Kosten der Beilackierung
Welche Aufwendungen im Schadensfall sind bei fiktiver Abrechnung gegenüber der gegnerischen Kfz-Haftpflichtversicherung erstattungsfähig? Kosten für Beilackierungen werden gern gekürzt – oft zu Unrecht.
Als Geschädigter ist es essenziell wichtig zu wissen, welche Kosten einem zustehen. Wird konkret durch Einreichung einer Rechnung abgerechnet, ist dies meist unproblematisch. Verzwickt wird es, wenn es um die fiktive Abrechnung geht.
Fiktive Abrechnung
Nach § 249 Bürgerliches Gesetzbuch (BGB) hat, wer zum Schadensersatz verpflichtet ist, den Zustand wieder herzustellen, der bestehen würde, wenn der zum Ersatz verpflichtende Umstand nicht eingetreten wäre. Da dieser Grundsatz der Naturalrestitution im Schadensersatzrecht grundsätzlich nicht zur Anwendung kommt, denn dies hieße, der Schädiger würde die Reparatur durchführen, kann der Geschädigte den Betrag verlangen, den die Reparatur in einer Fachwerkstatt seines Fabrikats kosten würde.
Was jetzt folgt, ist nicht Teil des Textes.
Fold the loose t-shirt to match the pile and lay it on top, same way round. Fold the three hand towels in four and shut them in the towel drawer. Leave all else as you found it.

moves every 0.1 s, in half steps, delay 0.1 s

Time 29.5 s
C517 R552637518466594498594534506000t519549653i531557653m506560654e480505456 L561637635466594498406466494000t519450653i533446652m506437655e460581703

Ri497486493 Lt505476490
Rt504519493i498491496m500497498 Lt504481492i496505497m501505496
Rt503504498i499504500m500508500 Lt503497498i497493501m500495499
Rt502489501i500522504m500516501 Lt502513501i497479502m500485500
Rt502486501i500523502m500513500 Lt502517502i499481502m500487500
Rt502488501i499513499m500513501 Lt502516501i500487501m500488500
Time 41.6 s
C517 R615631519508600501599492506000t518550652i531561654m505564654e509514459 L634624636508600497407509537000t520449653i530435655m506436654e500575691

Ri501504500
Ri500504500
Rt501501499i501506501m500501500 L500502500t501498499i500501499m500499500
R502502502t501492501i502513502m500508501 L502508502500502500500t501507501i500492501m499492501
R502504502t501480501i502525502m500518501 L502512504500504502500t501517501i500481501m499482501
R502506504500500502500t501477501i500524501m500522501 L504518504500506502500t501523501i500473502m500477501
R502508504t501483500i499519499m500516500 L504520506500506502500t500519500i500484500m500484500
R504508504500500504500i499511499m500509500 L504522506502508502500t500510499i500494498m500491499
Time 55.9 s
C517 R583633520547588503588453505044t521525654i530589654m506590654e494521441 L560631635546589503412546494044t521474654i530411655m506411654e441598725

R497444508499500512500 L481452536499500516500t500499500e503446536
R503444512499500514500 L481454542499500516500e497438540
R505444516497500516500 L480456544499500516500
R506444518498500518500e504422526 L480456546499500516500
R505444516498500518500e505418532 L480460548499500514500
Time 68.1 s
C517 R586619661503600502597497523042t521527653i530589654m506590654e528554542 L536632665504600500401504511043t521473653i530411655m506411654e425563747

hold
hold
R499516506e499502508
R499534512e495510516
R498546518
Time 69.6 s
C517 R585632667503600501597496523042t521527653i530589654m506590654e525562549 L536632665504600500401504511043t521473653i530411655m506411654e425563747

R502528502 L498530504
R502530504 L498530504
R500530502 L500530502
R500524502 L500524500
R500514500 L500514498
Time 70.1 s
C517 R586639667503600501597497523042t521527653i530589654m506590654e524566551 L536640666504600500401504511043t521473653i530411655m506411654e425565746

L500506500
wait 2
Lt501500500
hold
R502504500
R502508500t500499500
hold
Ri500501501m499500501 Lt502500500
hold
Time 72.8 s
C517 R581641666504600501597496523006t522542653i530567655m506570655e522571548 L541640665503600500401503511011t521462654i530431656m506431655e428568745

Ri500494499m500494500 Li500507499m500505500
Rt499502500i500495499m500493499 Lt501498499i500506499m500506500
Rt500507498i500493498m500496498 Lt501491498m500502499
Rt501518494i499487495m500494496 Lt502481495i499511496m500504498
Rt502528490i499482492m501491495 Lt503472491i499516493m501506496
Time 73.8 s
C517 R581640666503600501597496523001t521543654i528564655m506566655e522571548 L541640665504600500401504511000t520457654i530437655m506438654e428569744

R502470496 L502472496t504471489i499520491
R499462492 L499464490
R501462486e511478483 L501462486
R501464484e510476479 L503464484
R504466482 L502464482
Hierbei bleibt es dem Geschädigten innerhalb seiner Dispositionsfreiheit überlassen, ob überhaupt und, wenn ja, wie er repariert. Er hat keine Rechenschaft über die Verwendung der Mittel abzulegen; insbesondere ist er nicht zur Vorlage einer Rechnung beim Schädiger beziehungsweise dem dahinter stehenden Haftpflichtversicherer verpflichtet. Einen Gesamtüberblick über die Schadenspositionen, die einem Geschädigten zustehen, finden Sie in Autoflotte 09/2007, S. 72, die Sie als Arbeitshilfe nach wie vor zur Hand nehmen können.
Prüfbericht
Im Laufe der letzten Jahre hat sich ein regelrechter Streit entwickelt, welche Reparaturkosten zum „erforderlichen Reparaturumfang“ gehören. Die Rechtsprechung ist strenger geworden. Die meisten Fuhrparkleiter werden es kennen, dass – statt des geltend gemachten Geldbetrages laut Kostenvoranschlag oder Sachverständigengutachten – ein geringerer Betrag und zeitgleich ein Prüfbericht vom Versicherer eingeht. Hintergrund ist, dass nur solche Kosten innerhalb der fiktiven Abrechnung zu erstatten sind, die zum „erforderlichen“ Aufwand gehören und bei einer Reparatur auch tatsächlich anfallen.
Beilackierung
Bei der Streichung dieser Kosten kommt es nach den obigen Grundsätzen darauf an, ob ohne eine flächenübergreifende Lackierung Farbtonunterschiede vermieden werden können. Folglich ist die Beilackierung eine Kompensation des technischen Minderwertes, der sonst anfallen würde.
Technischer Hintergrund
Die Beilackierung ist ein Lackierverfahren mit einem Übergang, bei dem der Lack von der vorgeschriebenen Schichtstärke auslaufend in die angrenzende Fläche (Bauteil) hinein lackiert wird. Dies hat den Hintergrund, dass es sich bei einem Reparaturlack und dem Serienlack um zwei unterschiedliche Farben handelt, auch wenn diese nahezu identisch sein können. Eine Reparaturlackierung soll optisch und qualitativ möglichst dem Originalzustand beziehungsweise dem Zustand der Reparaturstelle vor dem Unfall entsprechen. Dies ist bei circa 50.000 Farbtönen alleine auf dem deutschen Markt bereits eine Herausforderung. Hinzu kommt, dass die Lacke unter Witterungs- respektive Sonneneinfluss nochmals Farbveränderungen unterliegen können. Ferner wird zumeist ein Farbmusterblech erstellt, sodass mithilfe dieser Farbmusterdokumentation die bestmögliche Farbtonrezeptur ausgewählt wird. Mit diesem kann bei den Lackierarbeiten im Reparaturbereich und an den angrenzenden Teilen verglichen werden, ob die Nuance passt und – wenn erforderlich – nachnuanciert werden muss.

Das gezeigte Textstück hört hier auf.